A command-line tool for parsing and emitting individual records from a directory containing compressed and line-delimited Smithsonian OpenAccess JSON files.

$> go run -mod vendor cmd/emit/main.go -h -bucket-uri string A valid GoCloud bucket URI. Valid schemes are: file://, s3:// and si:// which is signals that data should be retrieved from the Smithsonian's 'smithsonian-open-access' S3 bucket. -format-json Format JSON output for each record. -json Emit a JSON list. -null Emit to /dev/null -oembed Emit results as OEmbed records -query value One or more {PATH}={REGEXP} parameters for filtering records. -query-mode string Specify how query filtering should be evaluated.

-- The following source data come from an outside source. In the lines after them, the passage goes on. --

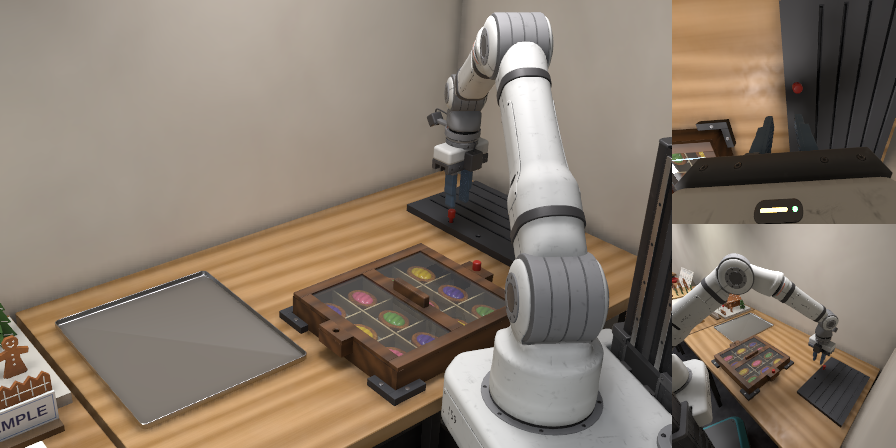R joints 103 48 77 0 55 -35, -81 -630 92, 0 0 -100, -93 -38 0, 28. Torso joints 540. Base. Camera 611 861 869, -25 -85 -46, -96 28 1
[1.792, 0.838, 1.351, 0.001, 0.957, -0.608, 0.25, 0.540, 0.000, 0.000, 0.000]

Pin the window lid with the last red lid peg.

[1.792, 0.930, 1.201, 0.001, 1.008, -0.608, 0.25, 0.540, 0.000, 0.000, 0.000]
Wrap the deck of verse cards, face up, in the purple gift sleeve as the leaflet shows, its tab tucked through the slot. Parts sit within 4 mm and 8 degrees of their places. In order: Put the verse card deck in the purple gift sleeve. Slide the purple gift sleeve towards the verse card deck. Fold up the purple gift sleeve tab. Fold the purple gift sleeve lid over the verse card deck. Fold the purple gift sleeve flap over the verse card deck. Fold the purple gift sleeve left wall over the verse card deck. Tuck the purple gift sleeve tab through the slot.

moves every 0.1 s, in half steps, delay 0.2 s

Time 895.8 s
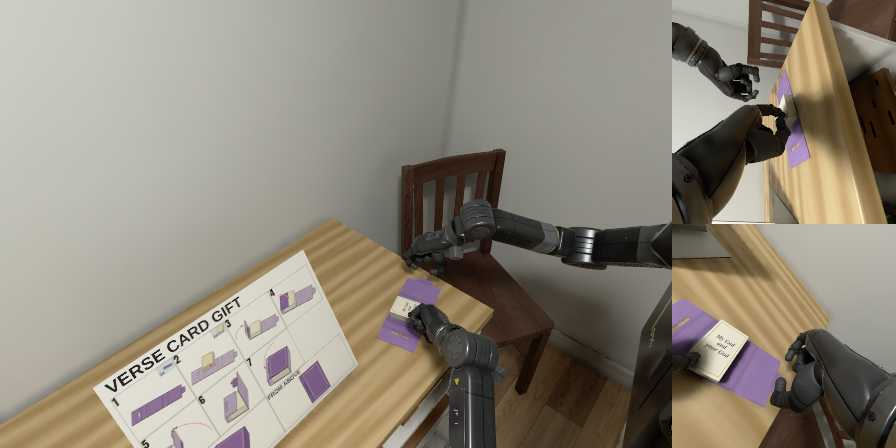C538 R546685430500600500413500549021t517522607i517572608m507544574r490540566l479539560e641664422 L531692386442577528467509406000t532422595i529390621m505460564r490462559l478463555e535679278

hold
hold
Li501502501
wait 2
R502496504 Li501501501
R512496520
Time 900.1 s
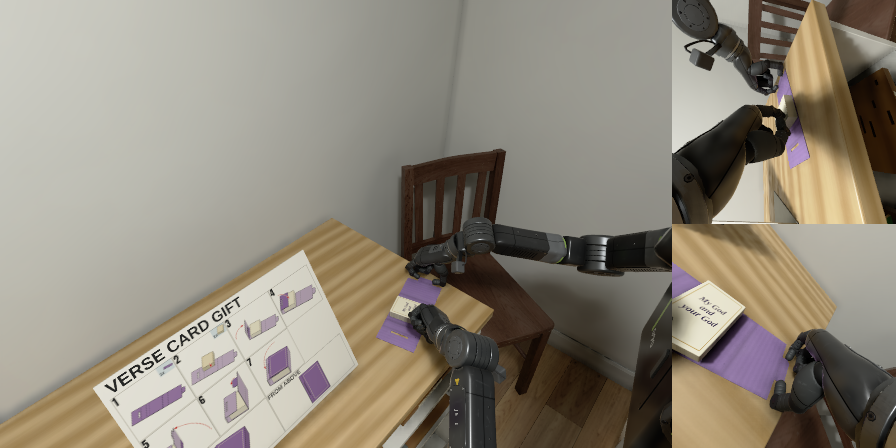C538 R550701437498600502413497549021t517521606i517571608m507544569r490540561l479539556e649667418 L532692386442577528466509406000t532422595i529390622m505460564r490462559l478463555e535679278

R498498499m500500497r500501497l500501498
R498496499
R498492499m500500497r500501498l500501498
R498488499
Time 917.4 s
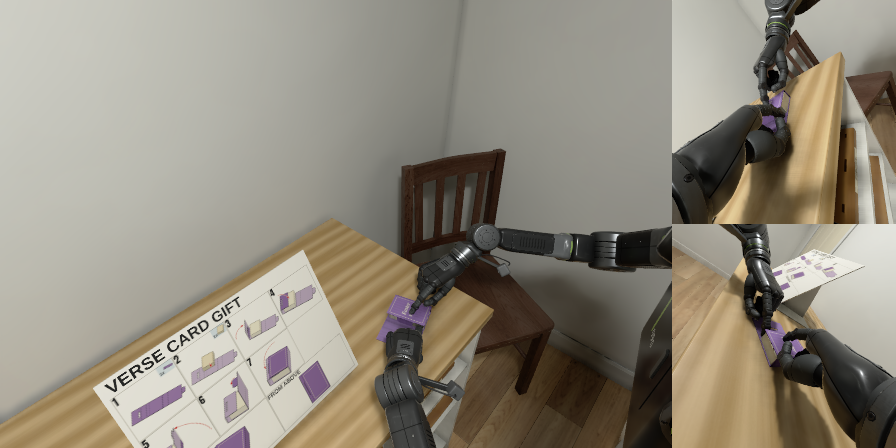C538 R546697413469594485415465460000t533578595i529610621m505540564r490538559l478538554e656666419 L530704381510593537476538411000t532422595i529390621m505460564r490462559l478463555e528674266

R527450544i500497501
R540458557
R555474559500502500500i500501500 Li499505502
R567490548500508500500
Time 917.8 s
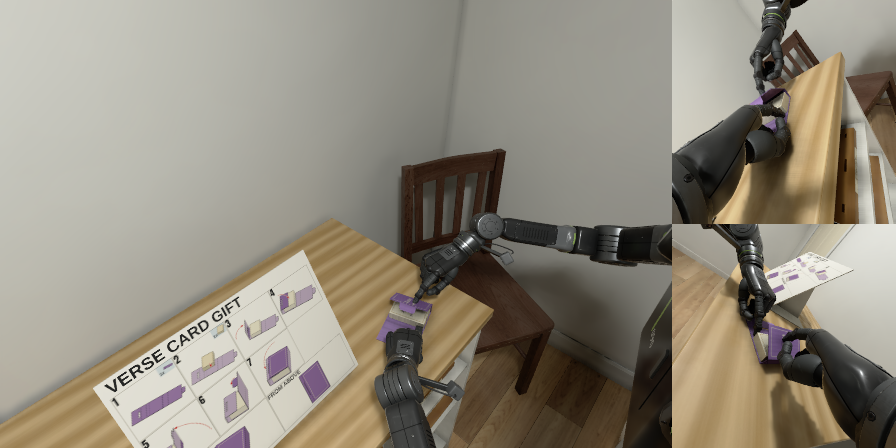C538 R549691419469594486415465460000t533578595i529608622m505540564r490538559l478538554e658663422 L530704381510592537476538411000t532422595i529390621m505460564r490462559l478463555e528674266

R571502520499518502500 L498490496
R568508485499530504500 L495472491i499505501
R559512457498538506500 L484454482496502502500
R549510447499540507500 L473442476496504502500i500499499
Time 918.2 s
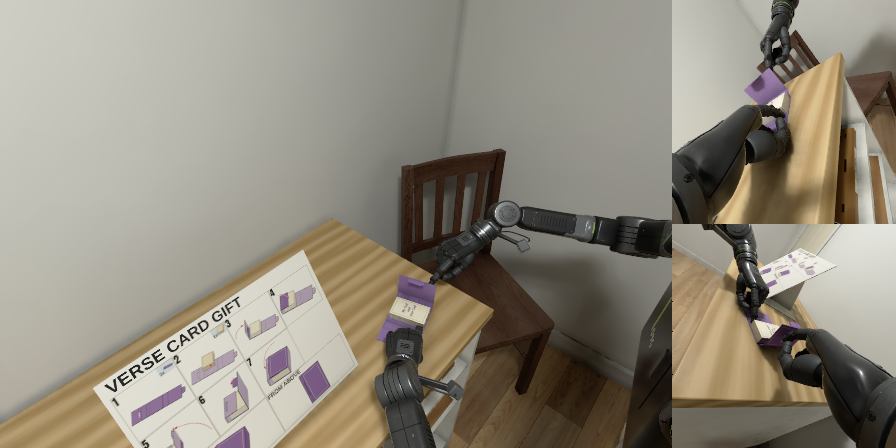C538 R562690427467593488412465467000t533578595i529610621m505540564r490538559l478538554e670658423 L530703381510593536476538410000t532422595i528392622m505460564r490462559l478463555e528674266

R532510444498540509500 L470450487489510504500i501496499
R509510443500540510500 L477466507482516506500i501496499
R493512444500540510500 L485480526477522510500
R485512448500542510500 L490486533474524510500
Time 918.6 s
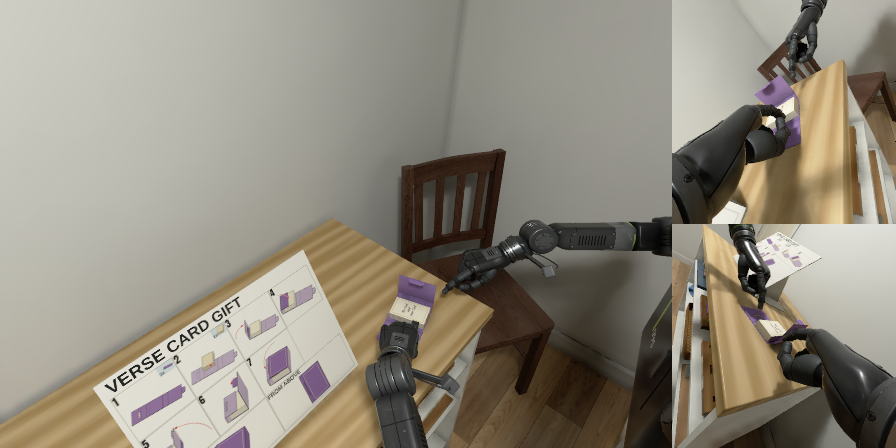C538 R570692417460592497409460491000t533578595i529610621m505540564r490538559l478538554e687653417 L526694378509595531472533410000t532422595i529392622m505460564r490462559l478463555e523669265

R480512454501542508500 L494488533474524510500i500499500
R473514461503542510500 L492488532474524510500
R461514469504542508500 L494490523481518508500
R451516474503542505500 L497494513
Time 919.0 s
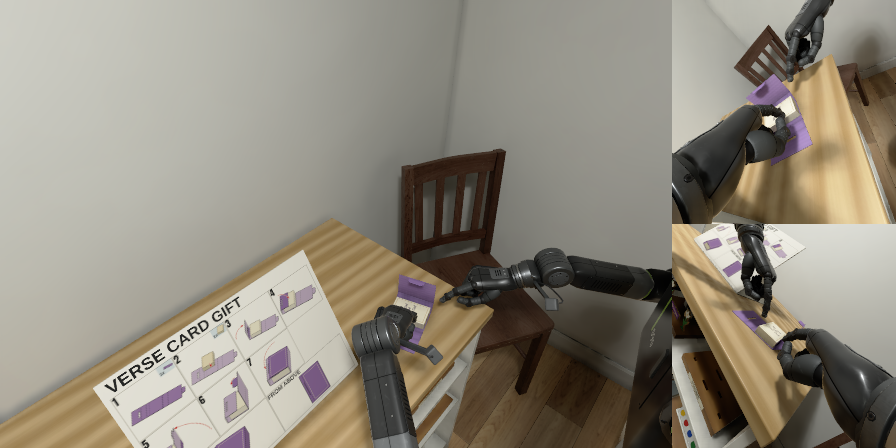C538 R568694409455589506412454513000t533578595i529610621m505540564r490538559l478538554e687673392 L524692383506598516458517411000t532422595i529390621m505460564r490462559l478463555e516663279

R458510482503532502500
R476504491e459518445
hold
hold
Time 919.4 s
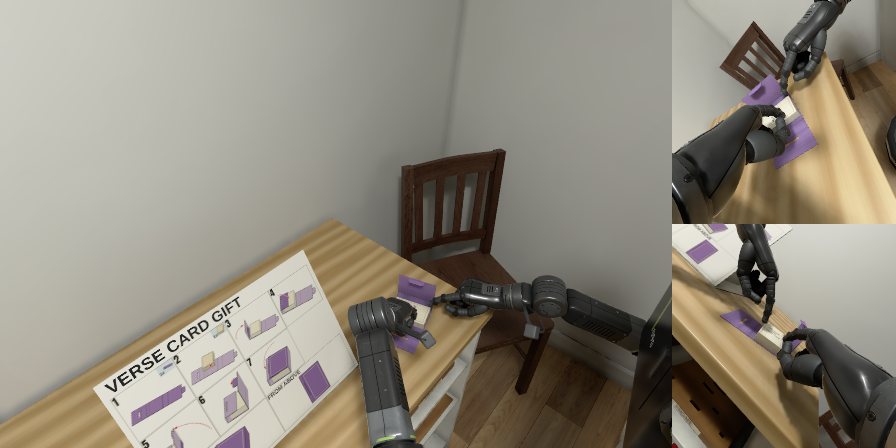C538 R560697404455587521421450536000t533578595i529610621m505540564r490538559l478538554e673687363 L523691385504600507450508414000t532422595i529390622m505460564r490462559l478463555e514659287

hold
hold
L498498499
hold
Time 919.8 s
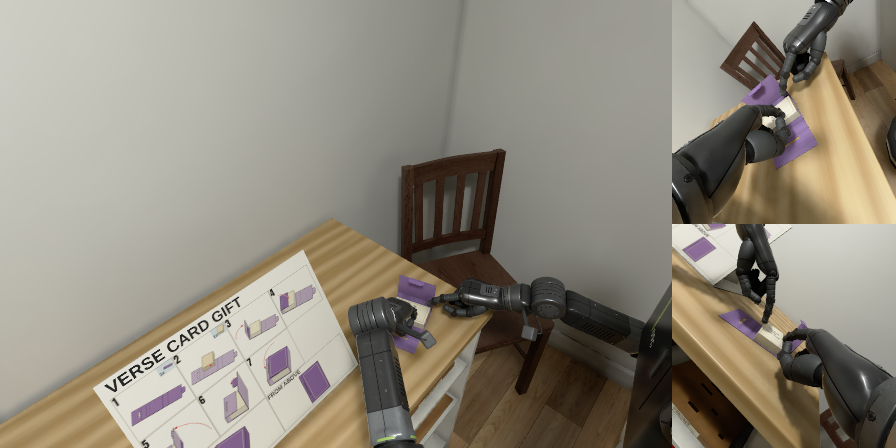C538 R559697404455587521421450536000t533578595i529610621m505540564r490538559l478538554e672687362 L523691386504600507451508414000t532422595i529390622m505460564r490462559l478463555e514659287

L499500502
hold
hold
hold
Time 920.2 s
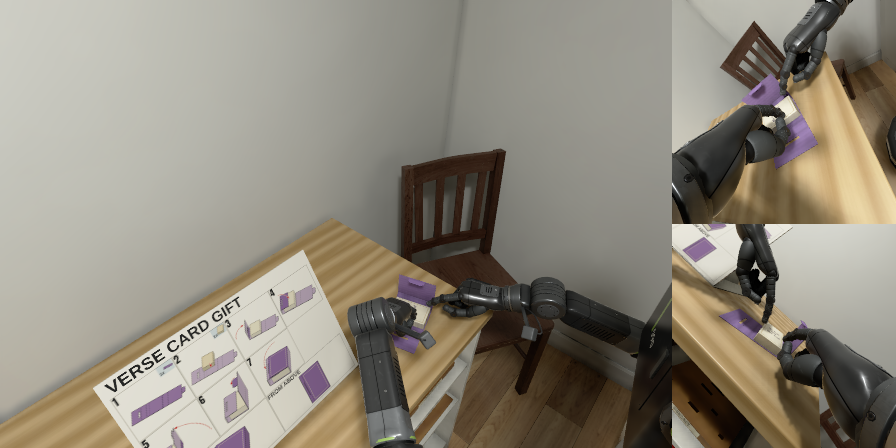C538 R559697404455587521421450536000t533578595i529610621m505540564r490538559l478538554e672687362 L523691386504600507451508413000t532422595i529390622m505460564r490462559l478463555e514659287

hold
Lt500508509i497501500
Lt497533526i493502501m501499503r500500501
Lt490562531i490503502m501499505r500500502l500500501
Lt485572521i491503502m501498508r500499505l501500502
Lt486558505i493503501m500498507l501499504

Valid modes are: ALL, ANY (default "ALL") -stats Display timings and statistics. -stdout Emit to STDOUT (default true) -validate-edan Ensure each record is a valid EDAN document. -validate-json Ensure each record is valid JSON. -workers int The maximum number of concurrent workers. This is used to prevent filehandle exhaustion. (default 10)


For example, processing every record in the OpenAccess dataset ensuring it is valid JSON and emitting it to `/dev/null`:

go run -mod vendor cmd/emit/main.go -bucket-uri file:///usr/local/OpenAccess
-stdout=false
-validate-json \ -null
-stats
-workers 20
metadata/objects

2020/06/26 10:19:17 Processed 11620642 records in 12m1.141284159s


Or processing everything in the [Air and Space](https://airandspace.si.edu/collections) collection as JSON, passing the result to the `jq` tool and searching for things with "space" in the title:

$> go run -mod vendor cmd/emit/main.go -bucket-uri file:///usr/local/OpenAccess
-json
-validate-json \
metadata/objects/NASM/
| jq '.[]["title"]'
| grep -i 'space'
| sort

"Medal, NASA Space Flight, Sally Ride" "Medal, STS-7, Smithsonian National Air and Space Museum, Sally Ride" "Mirror, Primary Backup, Hubble Space Telescope" "Model, 1:5, Hubble Space Telescope" "Model, Space Shuttle, Delta-Wing High Cross-Range Orbiter Concept" "Model, Space Shuttle, Final Orbiter Concept" "Model, Space Shuttle, North American Rockwell Final Design, 1:15" "Model, Space Shuttle, Straight-Wing Low Cross-Range Orbiter Concept" "Model, Wind Tunnel, Convair Space Shuttle, 0.006 scale" "Orbiter, Space Shuttle, OV-103, Discovery" "Space Food, Beef and Vegetables, Mercury, Friendship 7" "Spacecraft, Mariner 10, Flight Spare" "Spacecraft, New Horizons, Mock-up, model" "Suit, SpaceShipOne, Mike Melvill"


Or doing the same, but for [things about kittens](https://collection.cooperhewitt.org/objects/18382391/) in the [Cooper Hewitt](https://collection.cooperhewitt.org) collection:

$> go run -mod vendor cmd/emit/main.go -bucket-uri file:///usr/local/OpenAccess
-json
-validate-json \
-stats
metadata/objects/CHNDM/
| jq '.[]["title"]'
| grep -i 'kitten'
| sort

2020/06/26 09:45:15 Processed 43695 records in 4.175884858s "Cat and kitten" "Tabby's Kittens"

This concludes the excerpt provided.